Светлый фон

— Глядите, голубь! — сказал Весельчак, тыча пальцем в окно.

— Два, — удивился грей.

Две белых птицы перешагивали по жерди, подергивая крыльями после полета.

— Красавицы мои! — воскликнул птичник. — И откуда вы прибыли, такие чудесные?..

Он надел халат, зачерпнул немного зерна. Вышел и скоро вернулся, неся на руке обоих голубей. Младший птичник помог ему: отвязал от лапок восковые сверточки, сломал печати.

— Эй, эй, ты это… не читать! — прикрикнул грей.

— Да кто ж читает? — отмахнулся младший. Сунул обе ленты в конверт, надписал время. — Держите, сударь, несите своему хозяину.

— Не хозяину, а миледи. Она за почту ответственна, ясно?

При этих словах грей глянул на Весельчака, а тот на Джо, и общий ход мысли стал очевиден: в голубятне тепло, есть чай и нет войны, неохота никуда идти.

— Я сам отнесу, — сказал Джоакин, запахнув плащ.

 

Парк выглядел пустыней: безлюдные дорожки, голые костлявые деревья, цветники под снегом. Тихо, бело и как-то по-особому холодно. Джо даже замедлил шаг, чтобы причувствоваться к этому странному морозцу. Обычно стужа кусает за нос, щеки, ладони, если ты без перчаток, — словом, первым делом грызет непокрытую кожу. Но сейчас иначе: не на шкуре холод, а внутри — под ребрами, в легких, в сердце. Парень прислушался к себе и понял одну штуку: по правде-то не сейчас возник холод, а давно уже был. С того самого дня, как приходил он к герцогу просить за миледи. А в столице сделался особенно силен — будто метель мела в груди, выдувая последние крохи тепла.

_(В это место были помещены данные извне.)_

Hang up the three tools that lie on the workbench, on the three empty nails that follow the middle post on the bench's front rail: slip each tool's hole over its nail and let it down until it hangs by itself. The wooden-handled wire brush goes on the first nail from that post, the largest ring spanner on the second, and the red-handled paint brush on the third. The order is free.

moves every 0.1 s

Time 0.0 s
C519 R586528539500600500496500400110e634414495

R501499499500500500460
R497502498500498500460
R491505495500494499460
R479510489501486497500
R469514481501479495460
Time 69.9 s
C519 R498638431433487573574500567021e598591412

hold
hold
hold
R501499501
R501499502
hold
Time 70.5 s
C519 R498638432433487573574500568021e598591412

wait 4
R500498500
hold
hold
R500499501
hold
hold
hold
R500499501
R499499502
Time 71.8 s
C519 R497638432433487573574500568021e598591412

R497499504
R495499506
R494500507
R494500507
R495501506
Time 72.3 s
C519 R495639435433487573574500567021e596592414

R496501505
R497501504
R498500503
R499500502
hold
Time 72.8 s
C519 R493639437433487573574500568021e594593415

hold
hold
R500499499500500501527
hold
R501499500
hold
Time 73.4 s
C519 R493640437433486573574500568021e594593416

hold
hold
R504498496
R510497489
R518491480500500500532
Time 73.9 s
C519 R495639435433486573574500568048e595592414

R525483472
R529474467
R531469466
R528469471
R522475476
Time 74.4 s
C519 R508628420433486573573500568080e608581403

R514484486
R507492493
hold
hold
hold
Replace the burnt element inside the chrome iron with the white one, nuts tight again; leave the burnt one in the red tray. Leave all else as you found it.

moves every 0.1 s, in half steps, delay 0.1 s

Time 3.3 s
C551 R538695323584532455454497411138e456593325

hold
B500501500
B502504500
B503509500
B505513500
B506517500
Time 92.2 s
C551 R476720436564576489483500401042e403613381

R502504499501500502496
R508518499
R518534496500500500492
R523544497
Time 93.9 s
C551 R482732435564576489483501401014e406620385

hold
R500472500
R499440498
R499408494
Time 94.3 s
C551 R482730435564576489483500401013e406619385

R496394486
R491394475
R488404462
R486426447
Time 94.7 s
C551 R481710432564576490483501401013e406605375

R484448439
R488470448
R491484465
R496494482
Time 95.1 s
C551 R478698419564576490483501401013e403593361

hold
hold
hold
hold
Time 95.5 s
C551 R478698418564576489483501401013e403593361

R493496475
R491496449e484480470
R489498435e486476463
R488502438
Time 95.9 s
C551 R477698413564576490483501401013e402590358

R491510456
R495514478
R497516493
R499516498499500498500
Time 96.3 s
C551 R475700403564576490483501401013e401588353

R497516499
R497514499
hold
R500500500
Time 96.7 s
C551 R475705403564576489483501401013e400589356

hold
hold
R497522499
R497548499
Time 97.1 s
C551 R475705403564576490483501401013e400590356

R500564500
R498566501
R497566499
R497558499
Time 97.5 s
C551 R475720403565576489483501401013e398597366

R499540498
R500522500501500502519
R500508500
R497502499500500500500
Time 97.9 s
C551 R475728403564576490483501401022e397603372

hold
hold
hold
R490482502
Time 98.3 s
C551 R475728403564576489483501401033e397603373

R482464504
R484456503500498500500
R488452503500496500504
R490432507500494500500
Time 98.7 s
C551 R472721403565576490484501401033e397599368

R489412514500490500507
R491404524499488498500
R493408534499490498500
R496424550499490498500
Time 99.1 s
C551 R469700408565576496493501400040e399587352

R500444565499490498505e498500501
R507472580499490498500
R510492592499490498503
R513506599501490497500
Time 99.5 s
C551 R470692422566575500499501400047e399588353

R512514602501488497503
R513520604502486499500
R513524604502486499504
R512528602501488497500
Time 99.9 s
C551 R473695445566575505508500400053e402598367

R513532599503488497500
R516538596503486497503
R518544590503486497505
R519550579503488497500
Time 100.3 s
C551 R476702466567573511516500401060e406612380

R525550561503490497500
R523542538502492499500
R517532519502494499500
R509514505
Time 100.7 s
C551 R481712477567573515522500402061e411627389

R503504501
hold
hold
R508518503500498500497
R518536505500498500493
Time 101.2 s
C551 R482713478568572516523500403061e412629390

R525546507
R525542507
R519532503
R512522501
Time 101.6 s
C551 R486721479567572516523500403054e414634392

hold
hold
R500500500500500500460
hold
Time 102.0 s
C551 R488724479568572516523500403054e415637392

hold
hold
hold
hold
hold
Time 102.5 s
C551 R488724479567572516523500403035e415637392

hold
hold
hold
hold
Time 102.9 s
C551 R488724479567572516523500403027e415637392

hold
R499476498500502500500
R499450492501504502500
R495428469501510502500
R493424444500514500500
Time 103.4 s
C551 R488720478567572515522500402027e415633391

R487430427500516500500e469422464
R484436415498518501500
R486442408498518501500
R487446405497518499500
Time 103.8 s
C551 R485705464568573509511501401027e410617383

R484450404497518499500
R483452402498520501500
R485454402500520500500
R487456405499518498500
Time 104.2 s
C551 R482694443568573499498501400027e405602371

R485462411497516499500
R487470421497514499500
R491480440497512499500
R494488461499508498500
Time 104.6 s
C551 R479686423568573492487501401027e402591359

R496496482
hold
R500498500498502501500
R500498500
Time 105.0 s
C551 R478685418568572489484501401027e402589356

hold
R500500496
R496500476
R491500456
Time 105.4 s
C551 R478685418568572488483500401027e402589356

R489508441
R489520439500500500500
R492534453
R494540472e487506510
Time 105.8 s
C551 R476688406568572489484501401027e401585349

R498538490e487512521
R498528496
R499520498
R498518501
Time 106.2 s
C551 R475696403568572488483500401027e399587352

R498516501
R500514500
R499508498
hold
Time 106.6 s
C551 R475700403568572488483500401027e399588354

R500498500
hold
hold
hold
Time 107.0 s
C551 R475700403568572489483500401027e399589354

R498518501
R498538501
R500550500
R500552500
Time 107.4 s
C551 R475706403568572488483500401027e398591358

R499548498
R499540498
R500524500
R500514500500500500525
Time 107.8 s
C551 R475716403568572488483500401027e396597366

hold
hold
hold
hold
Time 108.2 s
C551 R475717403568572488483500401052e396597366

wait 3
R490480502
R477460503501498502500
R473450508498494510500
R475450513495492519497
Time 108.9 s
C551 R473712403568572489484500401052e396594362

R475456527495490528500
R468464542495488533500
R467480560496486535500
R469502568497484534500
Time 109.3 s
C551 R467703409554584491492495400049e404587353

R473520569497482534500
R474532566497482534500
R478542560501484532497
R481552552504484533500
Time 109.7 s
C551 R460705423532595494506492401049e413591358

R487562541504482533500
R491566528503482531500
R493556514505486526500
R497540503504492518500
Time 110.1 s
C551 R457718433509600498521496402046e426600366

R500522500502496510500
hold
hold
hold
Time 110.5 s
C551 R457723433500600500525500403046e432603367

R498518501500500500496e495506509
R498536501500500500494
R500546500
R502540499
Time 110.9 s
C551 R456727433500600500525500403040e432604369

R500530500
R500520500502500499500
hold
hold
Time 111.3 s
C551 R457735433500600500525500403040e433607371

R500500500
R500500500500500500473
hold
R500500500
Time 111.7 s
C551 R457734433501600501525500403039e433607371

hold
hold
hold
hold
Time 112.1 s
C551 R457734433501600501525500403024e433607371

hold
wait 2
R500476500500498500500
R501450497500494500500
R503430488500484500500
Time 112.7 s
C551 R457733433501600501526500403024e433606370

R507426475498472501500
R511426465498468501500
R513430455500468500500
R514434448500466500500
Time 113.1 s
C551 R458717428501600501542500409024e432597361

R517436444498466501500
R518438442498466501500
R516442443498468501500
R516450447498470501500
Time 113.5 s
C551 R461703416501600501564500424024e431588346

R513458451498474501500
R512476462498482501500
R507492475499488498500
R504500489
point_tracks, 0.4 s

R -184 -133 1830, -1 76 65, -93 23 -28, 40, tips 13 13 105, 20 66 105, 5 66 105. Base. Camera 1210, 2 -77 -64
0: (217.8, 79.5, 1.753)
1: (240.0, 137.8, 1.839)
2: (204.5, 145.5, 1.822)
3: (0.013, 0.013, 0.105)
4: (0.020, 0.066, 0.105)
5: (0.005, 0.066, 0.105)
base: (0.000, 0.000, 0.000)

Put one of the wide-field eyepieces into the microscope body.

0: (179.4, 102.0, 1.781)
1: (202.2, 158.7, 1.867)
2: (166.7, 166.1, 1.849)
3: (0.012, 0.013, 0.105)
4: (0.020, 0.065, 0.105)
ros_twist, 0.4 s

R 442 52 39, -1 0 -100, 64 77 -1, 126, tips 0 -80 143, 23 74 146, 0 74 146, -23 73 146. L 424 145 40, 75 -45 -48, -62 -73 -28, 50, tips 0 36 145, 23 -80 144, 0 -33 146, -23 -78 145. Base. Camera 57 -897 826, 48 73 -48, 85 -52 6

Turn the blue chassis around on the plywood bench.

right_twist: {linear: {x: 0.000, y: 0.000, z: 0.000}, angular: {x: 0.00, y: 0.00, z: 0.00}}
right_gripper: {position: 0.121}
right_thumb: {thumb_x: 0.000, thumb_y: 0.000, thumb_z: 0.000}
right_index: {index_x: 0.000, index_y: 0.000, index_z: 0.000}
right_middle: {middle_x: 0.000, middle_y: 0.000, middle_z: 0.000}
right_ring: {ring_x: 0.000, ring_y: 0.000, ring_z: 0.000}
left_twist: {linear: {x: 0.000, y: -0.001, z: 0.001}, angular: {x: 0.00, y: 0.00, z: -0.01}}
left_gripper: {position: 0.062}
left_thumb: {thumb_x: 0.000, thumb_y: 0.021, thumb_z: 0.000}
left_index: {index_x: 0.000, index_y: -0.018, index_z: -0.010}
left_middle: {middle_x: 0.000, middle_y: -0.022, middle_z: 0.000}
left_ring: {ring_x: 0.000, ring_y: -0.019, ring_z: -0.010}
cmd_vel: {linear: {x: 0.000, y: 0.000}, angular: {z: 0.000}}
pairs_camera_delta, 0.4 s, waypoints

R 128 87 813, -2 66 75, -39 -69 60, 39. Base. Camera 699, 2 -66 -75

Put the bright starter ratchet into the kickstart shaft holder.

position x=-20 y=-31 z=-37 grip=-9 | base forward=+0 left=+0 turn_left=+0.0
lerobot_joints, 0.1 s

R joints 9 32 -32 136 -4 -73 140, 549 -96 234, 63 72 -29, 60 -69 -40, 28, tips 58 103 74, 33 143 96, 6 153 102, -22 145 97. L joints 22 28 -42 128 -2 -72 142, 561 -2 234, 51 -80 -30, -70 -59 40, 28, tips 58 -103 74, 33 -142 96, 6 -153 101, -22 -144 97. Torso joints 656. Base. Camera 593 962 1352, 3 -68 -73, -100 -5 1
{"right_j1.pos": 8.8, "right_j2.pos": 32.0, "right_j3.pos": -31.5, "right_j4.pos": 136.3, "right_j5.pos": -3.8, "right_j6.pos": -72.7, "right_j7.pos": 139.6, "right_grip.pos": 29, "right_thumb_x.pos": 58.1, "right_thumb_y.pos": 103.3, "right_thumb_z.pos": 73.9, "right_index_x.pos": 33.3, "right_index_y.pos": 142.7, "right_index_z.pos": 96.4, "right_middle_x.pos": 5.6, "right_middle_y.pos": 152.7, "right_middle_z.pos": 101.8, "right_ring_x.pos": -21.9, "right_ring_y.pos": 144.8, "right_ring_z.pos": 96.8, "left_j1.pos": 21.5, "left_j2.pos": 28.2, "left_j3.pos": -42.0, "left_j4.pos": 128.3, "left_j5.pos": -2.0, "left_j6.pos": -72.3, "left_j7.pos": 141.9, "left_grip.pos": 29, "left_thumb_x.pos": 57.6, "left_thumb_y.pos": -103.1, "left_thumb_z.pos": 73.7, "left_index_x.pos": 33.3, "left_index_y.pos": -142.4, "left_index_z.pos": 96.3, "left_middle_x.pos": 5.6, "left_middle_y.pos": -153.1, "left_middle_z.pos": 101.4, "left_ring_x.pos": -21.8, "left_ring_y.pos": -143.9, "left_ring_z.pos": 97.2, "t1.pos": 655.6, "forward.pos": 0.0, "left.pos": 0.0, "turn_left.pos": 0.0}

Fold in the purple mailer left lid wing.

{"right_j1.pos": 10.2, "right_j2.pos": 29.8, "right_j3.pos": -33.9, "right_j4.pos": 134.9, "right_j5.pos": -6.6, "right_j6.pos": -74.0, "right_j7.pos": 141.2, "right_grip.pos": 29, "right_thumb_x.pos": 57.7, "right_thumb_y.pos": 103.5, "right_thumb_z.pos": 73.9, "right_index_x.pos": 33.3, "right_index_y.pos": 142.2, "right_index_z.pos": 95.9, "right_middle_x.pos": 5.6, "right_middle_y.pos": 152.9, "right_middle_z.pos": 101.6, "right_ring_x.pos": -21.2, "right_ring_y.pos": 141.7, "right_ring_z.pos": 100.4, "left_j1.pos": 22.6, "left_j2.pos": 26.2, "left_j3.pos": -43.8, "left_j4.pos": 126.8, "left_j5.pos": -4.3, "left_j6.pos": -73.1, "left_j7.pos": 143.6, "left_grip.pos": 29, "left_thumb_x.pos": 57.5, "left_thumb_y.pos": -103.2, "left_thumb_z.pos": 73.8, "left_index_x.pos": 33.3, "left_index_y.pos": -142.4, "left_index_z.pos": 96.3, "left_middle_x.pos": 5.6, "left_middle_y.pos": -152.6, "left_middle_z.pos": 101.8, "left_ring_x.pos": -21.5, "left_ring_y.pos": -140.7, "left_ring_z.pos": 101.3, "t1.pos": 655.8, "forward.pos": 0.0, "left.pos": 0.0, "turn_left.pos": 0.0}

Отчего так? Джо мало что понимал в жизни, но сейчас знал ответ: потому, что он чужой среди северян. Не такой, не здешний, бродяга. Как бы хорошо ни сражался — даже если бы ему дали сражаться — он все равно не будет нужен, не станет своим, никто не назовет его братом. Меж северянами есть какое-то свое, лишь им понятное родство, в которое Джоакину не влезть. Потому с ними холодно. Одиночке всегда холодно в чужом городе.

Среди полутысячного отряда были только два человека, с которыми Джо чувствовал душевное тепло. Один — Весельчак, безнадежно хмурый путевец, сельский мужик, скверною шуткой богов закинутый на войну. Второй — герцогиня Аланис Альмера. Любил он ее, как прежде? Не как прежде, совсем иначе. Он не понимал ее — но и не нужно. Он сознался себе, что не понимает, и стало легче, светлее. Она стояла на другой ступени, Джо признал, наконец, и это. В его чувствах стало куда меньше страсти, зато больше — сердца, души. Теперь, как никогда, Джоакин ощущал нить, связавшую его с леди Аланис. Даже не нить — целый канат сплелся изо всего, что было между ними. Канат был упругим и теплым на ощупь. Джоакин знал, что и Аланис чувствует связь.